Working hard versus working smart

I believe we can split work into two categories: creative work, and regular work. To have a healthy work day we should be able to do both. But regular work is much easier and less demanding. I think both of them can be productive but working smart yields the best results mid to long term.

Creative work is more engaging but is also tiring. And we need to have a relaxed mind to be able to achieve it. When we talk about working hard we talk more about quantity than quality. We’re more focused on short term output. But continuously having more work than we can handle makes us more tired and therefore less prone to do creative work. We start leaning for regular work all the time. We may accomplish some milestones but we may endanger future work and productivity (see developer speed versus team speed).

This may happen when we have demanding sequence of deadlines. If we’re pushing release after release it’s hard to take some time to improve things, take care of technical debt and attend to bugs and improvements. We always have the pressure to deliver more. This can lead to physical and psychological burnout.

Typical examples of working hard and not smart

When we don’t have the energy to do creative work we settle for tasks that are less demanding. This compounds and in some time starts to look like there just isn’t any other way. “We always did things that way”. Here are some examples:

  • We have a slow test suite. If we get a flaky test failing, we just re-run the suite instead of trying to understand the problem and fix it.
  • There is a support ticket with corrupted data on the database. We just change the data instead of fixing the root cause that led to that problem.
  • We have a feature to implement. We start coding right away instead of doing some planing.
  • We made some changes and some unit tests are failing and we don’t understand why. We just comment them out.
  • We have a production bug and we quickly create that one-liner pull request that fixes it. But we don’t replicate the issue with a unit test.
  • When production is down we fix it and don’t take the time to create an incident report and share what happened. We don’t track the number of outages we had.
  • In a similar way, we don’t create a postmortem with things went bad and we don’t take the time to understand our problems and fix them.
  • We may have manual periodical tasks that take 10+ minutes and we don’t take the time (couple of days) to automatise them
  • We have lots of status meetings that delay us, but we don’t question them because that’s already part of our way.
  • We may be interrupted several times and change tasks if something urgent comes up. But it’s our sprint commitments that take the fall.

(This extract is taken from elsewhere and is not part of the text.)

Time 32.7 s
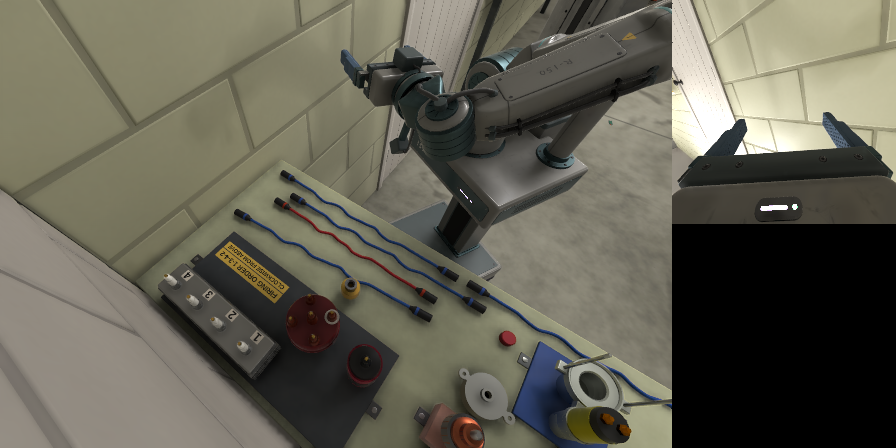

Sometimes we have tasks that take our time and they feel like work, but it’s not really productive work. We are working but are we providing the best value we can?

Working smarter is taking the time to fix root causes, to constantly iterate in making our processes better and more productive. But we need time and a relaxed mind to accomplish that.

Negative spiral

Whenever we stop working smart and go for band-aids, we are just delaying the inevitable. We don’t fix that root cause and then we need to handle several related issues that never seem to end. Or we assume that the test suite must be slow, so we don’t bother adding more slow tests to it. Having years of development with this mindset is very hard to counteract. We may lead ourselves to a project no one wants to work at.

Turning around

Working smart is a choice. We make a stand and fight for extra time. Every sprint we try to gain extra time. And we use that time to make us more efficient.

This is like a muscle. We need to train it and it will be hard when we start. But it’s our choice to:

  • When we have a bug: understand the root cause, replicate the issue with a test and create a patch.
  • Before starting a new task, we take some time to understand what we’re going to do and ask for some reviews.
  • Etc…

This can be hard to bootstrap. But all this investment will pay off. We just need to have a higher threshold for the quality we want to deliver.

Working hard is good too…

I do believe that bursts of hard work are very important. They force us to leave our comfort zone. They put to the test our practices and productivity. They make us realise what are our improvement points. All of this will make us grow.

But his should be like a wave. We should have hard work periods and smart work periods. Because there’s a thin line between a healthy work load and burning out, or even compromising our future productivity.

How can we work smarter?

Working smart is not about accomplishing less. It’s about accomplishing more with the time we have. How can we deliver more than we are delivering by performing less work? This is working smarter.

This is very personal. In my case I need some good batches of uninterruptible hours for creative work. It helps be to have a daily routine that fosters those hours without interruptions.

For example: I can book meetings just on the afternoon, and so I know that I can work concentrated on the mornings. I may turn off other kinds of input (like production bugs), but I’ll need to know that someone will attend them. Sometimes we do need to have a few people that are interruptible, if that makes the rest of the team able to concentrate on doing work.

Summary

Working hard is easier to do and to sell. Sometimes we have so much work load that there isn’t any other option. But we do need to realise that always working hard may bring some fruits in the short term but will definitely make us slower and compromise our future.